The letters offered in the volume under review are to family, friends, lovers (though sparsely), secret and diplomatic service colleagues, fellow writers, agents, and so on. There are a handful addressed to what one might call members of the public: to Mrs Betty Quail who thinks that George Smiley’s problems would be solved by conversion to Catholicism (p 230); to a ten year old boy who wants to be a spy (p 281) and another to an eleven year old (p 359); to attentive readers in the Netherlands and Germany who have spotted plot impossibilities and inconsistencies (p 336, p 354) - the first one a beauty in which the Emperor is clearly caught with no clothes; le Carré is greatly amused and sends a signed hardback as a prize.
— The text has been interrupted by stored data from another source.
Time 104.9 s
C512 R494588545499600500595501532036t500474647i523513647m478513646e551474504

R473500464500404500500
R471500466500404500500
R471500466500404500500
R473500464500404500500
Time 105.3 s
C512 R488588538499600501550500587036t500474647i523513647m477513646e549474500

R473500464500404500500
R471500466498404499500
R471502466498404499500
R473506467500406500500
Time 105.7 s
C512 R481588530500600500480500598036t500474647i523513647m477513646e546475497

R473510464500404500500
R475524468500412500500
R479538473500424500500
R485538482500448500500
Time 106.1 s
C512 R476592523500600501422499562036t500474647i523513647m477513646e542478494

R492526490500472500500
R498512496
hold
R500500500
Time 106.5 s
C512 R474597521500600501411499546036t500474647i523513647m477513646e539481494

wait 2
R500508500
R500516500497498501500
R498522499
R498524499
But these letters feel like curiosities alongside the more weighty correspondence, some of it providing useful grist for those who want to study plot and character and device in the novels. This is very obviously so in letters to Alec Guinness where le Carré is clear and detailed about how he thinks George Smiley should be played (notably pages 211-15).
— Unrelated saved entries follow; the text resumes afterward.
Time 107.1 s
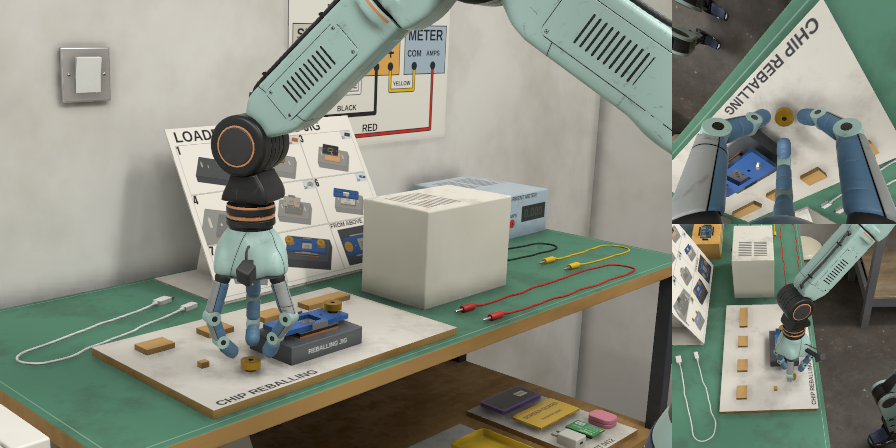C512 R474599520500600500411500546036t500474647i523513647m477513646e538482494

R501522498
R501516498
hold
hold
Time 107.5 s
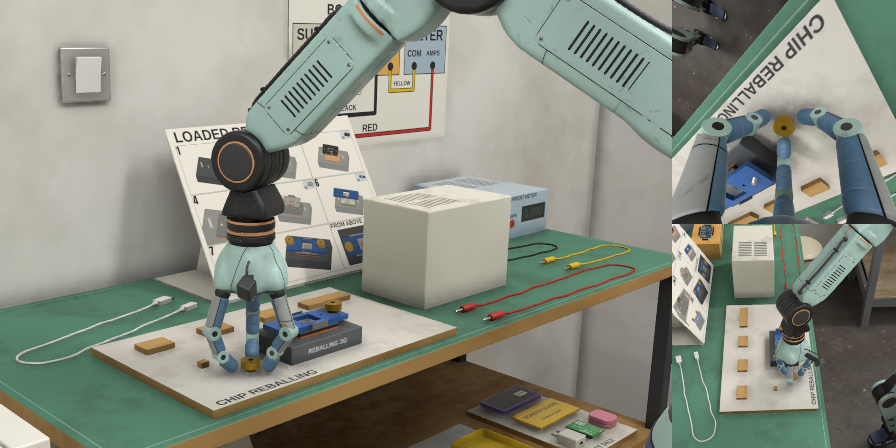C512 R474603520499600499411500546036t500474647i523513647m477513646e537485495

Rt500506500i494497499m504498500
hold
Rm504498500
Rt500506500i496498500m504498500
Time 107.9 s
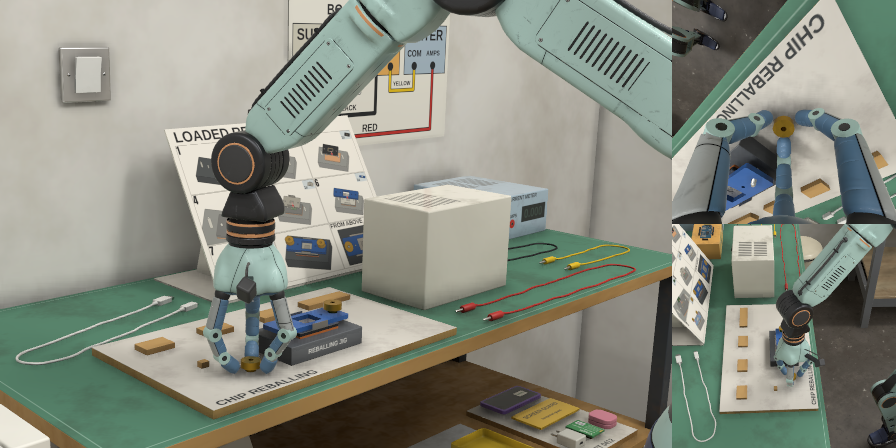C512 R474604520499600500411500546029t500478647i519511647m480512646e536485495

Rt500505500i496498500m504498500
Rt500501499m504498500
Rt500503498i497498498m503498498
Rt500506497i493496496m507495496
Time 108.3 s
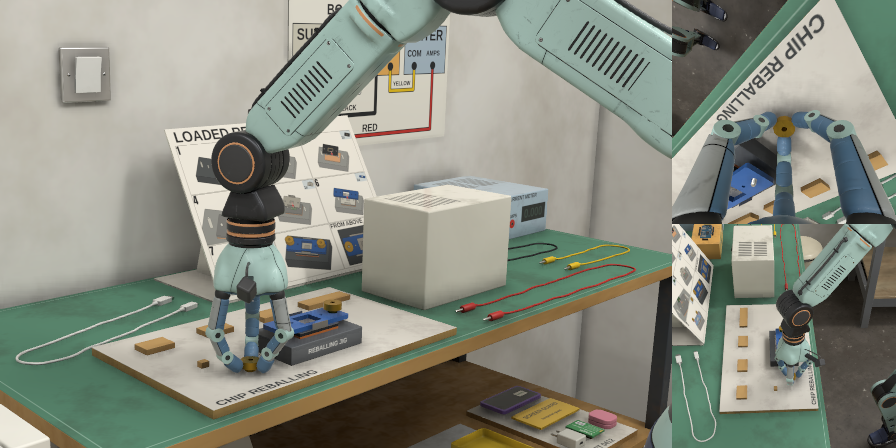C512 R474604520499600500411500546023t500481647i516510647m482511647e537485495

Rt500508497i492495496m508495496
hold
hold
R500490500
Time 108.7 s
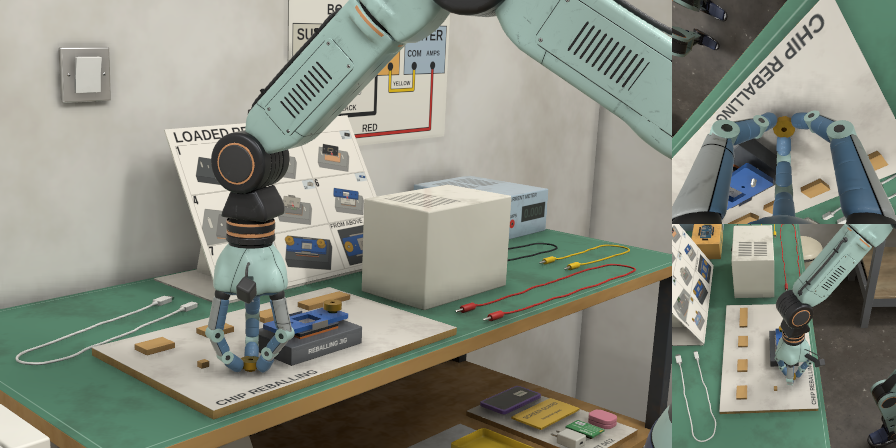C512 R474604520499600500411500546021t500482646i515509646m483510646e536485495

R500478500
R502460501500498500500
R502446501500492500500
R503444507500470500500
To my surprise, it was easy to read this book rather than pick up, put down, and basically browse.. A lot must be owing to the skills of the editor, le Carré’s son the late Tim Cornwell, who structures the book around the major novels and provides helpful, unassertive, notes of guidance. If there is a weakness it must (inevitably and invisibly) rest in the fact that the compilation is a family affair, approved by the family Estate, and appearing really very soon after le Carré’s death at the end of 2020.
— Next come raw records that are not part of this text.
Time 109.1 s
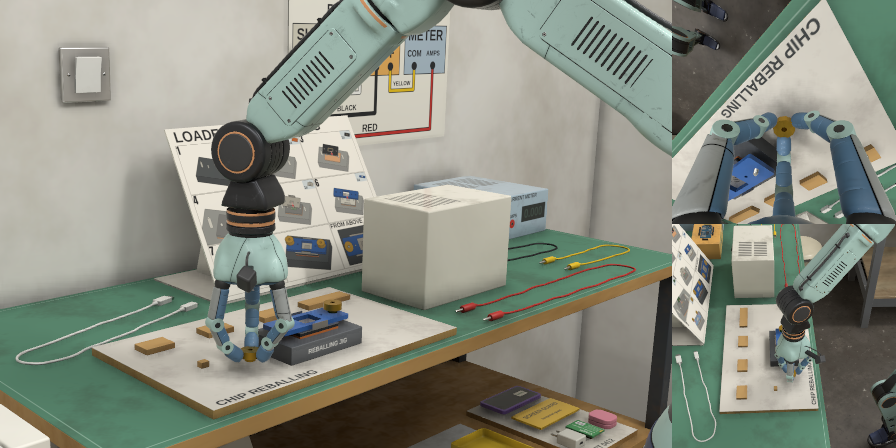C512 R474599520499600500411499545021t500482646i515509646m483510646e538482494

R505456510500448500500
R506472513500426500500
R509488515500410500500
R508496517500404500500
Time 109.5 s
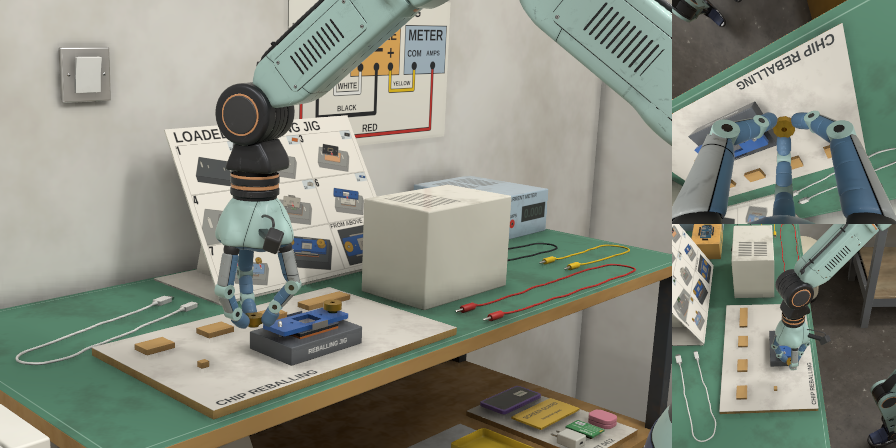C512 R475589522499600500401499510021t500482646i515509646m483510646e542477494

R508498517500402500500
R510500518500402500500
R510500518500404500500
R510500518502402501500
Like father like son. I was struck by the similarities between father and son. Both display extraordinary energy, are on the move constantly (though le Carré likes to describe himself as a recluse in Cornwall - with a guest wing built to accommodate six …), and are good at making friends and influencing people. The difference, of course, is that Reggie was a career con-man criminal notching up jail sentences in several countries (not many criminals achieve that distinction) and losing his winnings every time, whereas le Carré amasses - and doesn’t lose, though sometimes gives away chunks - a large fortune built entirely on his genius as a writer and the skill of his agents in selling film and TV rights.
There is hardly a page in the 630 pages of this collection of letters where the author is not busy, whether writing, travelling to dangerous places to do background research for a novel,promoting a new novel, or co-operating with scriptwriters, directors, producers. Both energy and achievement are extraordinary.
I will do my duty and make copies of the letters I mentioned at the beginning and post them to the archivist at the Bodleian.